Malang – Ketika masyarakat kecil kerap dipaksa patuh pada setiap prosedur perizinan, di kawasan hutan produksi justru berdiri bangunan demi bangunan tanpa kejelasan izin tertulis. Mushola, taman, hingga kolam renang kini menjadi sorotan di wilayah BKPH Sumberpucung, Kabupaten Malang.
Bangunan-bangunan tersebut berdiri di area yang masuk kategori KHDPK (Kawasan Hutan dengan Pengelolaan Khusus) — kawasan yang secara regulasi memiliki mekanisme perizinan tersendiri dan bukan kewenangan langsung Perhutani.
Siapa di Balik Pembangunan?
Sorotan mengarah pada Ketua LMDH Lestari Makmur setempat. Saat dikonfirmasi, ia menyatakan mushola di lokasi itu merupakan bangunan lama dari kepengurusan sebelumnya.
“Saya hanya merawat,” ujarnya.
Namun di lapangan, tak hanya mushola yang terlihat. Area disebut mengalami penataan taman hingga pembangunan kolam renang. Pertanyaannya: apakah semua pengembangan itu sudah mengantongi izin resmi?
Surat Larangan Sudah Dilayangkan
Asper BKPH Sumberpucung, Sugeng, menegaskan bahwa karena lokasi masuk KHDPK, perizinannya bukan kewenangan Perum Perhutani.
“Kami sudah bersurat tanggal 2 Oktober 2025 perihal larangan mendirikan bangunan dan menyarankan koordinasi dengan CDK Malang,” jelasnya.
Artinya, surat larangan telah diterbitkan. Namun bangunan disebut tetap berdiri dan bahkan berkembang.
Potensi Pelanggaran Hukum
Seorang praktisi hukum mengingatkan bahwa penggunaan kawasan hutan tanpa izin berpotensi melanggar Undang-Undang Nomor 18 Tahun 2013 tentang Pencegahan dan Pemberantasan Perusakan Hutan. Konsekuensinya bukan sekadar administratif, tetapi juga bisa merembet ke ranah pidana apabila terbukti melanggar ketentuan.

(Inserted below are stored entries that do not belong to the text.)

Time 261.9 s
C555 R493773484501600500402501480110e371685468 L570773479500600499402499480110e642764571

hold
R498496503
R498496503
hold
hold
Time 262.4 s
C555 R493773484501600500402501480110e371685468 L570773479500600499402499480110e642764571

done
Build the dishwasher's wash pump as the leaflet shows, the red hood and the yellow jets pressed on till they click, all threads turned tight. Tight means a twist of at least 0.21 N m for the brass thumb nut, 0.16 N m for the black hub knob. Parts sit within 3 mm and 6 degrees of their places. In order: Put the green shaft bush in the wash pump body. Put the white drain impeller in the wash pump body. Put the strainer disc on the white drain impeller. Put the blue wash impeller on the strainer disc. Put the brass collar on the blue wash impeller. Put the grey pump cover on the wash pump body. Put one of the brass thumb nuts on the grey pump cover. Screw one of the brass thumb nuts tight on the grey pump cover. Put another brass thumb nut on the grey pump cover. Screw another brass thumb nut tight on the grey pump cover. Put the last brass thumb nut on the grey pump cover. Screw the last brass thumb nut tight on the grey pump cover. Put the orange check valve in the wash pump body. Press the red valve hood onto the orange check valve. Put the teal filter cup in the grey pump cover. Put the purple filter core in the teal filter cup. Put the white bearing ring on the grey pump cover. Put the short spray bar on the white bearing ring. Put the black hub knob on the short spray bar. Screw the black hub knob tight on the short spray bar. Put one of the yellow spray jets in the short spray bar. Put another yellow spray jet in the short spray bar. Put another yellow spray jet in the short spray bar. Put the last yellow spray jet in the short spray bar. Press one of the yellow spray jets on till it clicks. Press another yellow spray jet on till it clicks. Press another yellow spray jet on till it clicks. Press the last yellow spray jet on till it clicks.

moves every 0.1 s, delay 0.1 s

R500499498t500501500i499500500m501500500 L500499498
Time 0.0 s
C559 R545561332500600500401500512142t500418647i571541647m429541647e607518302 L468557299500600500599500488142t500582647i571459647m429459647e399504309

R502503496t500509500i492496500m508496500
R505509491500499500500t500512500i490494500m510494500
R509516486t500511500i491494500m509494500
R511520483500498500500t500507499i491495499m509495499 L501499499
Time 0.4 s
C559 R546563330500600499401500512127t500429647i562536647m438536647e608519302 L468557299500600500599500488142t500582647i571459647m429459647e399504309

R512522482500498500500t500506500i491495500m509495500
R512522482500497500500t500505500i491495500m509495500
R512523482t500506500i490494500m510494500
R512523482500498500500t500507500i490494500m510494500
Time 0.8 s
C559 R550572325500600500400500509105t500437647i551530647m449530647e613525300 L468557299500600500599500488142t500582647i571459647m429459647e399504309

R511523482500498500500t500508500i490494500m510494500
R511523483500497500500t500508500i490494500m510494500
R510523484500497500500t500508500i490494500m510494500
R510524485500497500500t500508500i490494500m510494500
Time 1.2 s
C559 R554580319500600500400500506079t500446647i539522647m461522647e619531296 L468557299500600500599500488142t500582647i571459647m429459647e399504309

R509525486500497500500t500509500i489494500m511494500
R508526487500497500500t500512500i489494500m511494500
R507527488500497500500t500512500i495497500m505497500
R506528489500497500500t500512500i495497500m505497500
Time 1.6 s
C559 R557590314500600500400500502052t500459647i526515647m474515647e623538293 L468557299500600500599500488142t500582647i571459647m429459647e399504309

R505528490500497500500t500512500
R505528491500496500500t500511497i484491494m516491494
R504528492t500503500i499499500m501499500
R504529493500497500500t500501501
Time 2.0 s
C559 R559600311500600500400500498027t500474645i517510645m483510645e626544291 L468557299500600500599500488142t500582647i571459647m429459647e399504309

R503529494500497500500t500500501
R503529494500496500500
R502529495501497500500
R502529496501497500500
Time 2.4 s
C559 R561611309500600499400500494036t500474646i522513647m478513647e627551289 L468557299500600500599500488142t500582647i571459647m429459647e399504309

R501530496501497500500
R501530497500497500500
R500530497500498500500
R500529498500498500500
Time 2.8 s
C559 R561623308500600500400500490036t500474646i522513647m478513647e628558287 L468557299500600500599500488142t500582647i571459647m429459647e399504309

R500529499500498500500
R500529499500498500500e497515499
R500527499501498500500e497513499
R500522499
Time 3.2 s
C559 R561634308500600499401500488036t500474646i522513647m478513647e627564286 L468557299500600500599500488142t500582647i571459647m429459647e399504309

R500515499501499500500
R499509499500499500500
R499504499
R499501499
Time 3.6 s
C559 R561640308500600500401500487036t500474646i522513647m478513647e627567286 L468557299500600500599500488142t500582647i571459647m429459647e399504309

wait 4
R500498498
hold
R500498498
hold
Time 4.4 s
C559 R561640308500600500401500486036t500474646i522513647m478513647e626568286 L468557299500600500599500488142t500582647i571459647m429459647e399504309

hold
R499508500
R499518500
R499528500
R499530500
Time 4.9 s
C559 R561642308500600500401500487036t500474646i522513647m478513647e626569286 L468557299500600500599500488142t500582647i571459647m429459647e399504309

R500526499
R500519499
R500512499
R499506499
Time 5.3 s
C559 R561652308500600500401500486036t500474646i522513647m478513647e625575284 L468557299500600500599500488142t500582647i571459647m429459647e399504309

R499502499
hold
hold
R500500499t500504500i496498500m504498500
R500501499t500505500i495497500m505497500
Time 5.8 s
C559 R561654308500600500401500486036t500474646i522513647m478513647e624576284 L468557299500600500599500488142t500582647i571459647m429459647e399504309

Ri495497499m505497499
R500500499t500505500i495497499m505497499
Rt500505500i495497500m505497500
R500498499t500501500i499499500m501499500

Jika benar tidak ada izin, maka persoalan ini bukan lagi sekadar administrasi, melainkan soal kepatuhan terhadap hukum pengelolaan hutan negara.
Jurnalis Didatangi Ratusan Warga
Di tengah polemik, muncul peristiwa yang menambah panas situasi. Seorang jurnalis media online yang memberitakan dugaan belum adanya izin bangunan tersebut mengaku rumahnya didatangi ratusan warga yang meminta berita diturunkan.
Peristiwa ini masih dalam penelusuran untuk memastikan kronologi dan latar belakang kehadiran massa. Namun publik tentu bertanya: apakah kritik terhadap pengelolaan hutan kini harus dibalas dengan tekanan terhadap pemberitaan?
Publik Menunggu Ketegasan
Hingga berita ini diturunkan, belum ada keterangan resmi dari CDK Malang terkait status perizinan bangunan di kawasan tersebut.
Kasus ini kini bukan sekadar soal mushola atau kolam renang. Ini soal tata kelola hutan negara, transparansi perizinan, dan konsistensi penegakan aturan.
Apakah kawasan KHDPK benar-benar dikelola sesuai ketentuan? Atau justru ada celah yang dimanfaatkan?
Publik menunggu jawaban tegas dari pihak berwenang.